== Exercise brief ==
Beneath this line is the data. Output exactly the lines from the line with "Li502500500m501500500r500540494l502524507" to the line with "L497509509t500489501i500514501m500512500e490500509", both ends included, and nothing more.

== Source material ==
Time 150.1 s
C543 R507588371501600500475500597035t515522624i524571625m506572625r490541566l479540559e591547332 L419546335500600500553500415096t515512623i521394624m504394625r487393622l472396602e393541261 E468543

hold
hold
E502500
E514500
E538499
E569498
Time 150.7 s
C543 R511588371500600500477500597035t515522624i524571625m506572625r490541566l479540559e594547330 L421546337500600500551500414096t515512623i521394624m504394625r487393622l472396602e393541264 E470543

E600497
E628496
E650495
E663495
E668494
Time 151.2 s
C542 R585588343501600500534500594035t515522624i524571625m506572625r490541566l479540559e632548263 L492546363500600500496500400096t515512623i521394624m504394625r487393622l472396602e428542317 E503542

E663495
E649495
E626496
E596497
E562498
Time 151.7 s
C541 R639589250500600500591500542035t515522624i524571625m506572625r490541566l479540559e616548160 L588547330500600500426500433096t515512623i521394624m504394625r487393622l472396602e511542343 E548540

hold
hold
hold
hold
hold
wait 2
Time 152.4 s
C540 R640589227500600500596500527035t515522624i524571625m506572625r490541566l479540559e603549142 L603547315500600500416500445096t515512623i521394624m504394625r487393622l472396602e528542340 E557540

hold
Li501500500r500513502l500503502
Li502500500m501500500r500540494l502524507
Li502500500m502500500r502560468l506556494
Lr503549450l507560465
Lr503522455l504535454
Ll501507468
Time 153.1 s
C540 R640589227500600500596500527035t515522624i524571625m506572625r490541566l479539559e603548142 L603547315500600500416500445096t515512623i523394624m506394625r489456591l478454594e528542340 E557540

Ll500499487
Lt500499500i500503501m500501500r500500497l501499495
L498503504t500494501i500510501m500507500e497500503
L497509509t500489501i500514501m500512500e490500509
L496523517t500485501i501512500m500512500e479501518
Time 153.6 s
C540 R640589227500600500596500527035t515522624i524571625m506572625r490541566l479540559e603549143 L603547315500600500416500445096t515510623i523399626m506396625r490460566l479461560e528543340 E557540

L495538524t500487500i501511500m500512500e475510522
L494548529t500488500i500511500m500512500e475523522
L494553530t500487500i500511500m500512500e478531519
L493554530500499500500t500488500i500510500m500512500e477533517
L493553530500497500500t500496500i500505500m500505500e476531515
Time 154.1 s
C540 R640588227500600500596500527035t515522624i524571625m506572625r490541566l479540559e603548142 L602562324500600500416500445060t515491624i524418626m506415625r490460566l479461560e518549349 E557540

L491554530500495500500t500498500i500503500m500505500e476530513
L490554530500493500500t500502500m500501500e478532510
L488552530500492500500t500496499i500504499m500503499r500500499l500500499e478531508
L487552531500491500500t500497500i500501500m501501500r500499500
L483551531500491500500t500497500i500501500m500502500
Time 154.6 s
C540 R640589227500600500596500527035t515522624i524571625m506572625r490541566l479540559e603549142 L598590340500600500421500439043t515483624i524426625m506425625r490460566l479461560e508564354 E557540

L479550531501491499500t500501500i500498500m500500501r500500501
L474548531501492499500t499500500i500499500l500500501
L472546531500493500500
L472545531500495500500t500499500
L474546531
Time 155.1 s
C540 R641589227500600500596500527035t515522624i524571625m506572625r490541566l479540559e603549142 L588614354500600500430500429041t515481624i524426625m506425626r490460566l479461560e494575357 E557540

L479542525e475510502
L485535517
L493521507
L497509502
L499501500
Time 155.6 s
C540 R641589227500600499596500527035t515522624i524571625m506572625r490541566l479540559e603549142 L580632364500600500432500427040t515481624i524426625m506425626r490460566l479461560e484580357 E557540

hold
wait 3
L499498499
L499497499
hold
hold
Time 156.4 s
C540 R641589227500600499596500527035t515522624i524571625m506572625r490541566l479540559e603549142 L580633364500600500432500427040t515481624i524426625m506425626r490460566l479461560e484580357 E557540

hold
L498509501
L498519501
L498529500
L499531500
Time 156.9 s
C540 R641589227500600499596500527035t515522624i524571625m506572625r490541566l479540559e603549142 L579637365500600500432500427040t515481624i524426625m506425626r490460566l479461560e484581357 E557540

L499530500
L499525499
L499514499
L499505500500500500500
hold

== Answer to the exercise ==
Li502500500m501500500r500540494l502524507
Li502500500m502500500r502560468l506556494
Lr503549450l507560465
Lr503522455l504535454
Ll501507468
Time 153.1 s
C540 R640589227500600500596500527035t515522624i524571625m506572625r490541566l479539559e603548142 L603547315500600500416500445096t515512623i523394624m506394625r489456591l478454594e528542340 E557540

Ll500499487
Lt500499500i500503501m500501500r500500497l501499495
L498503504t500494501i500510501m500507500e497500503
L497509509t500489501i500514501m500512500e490500509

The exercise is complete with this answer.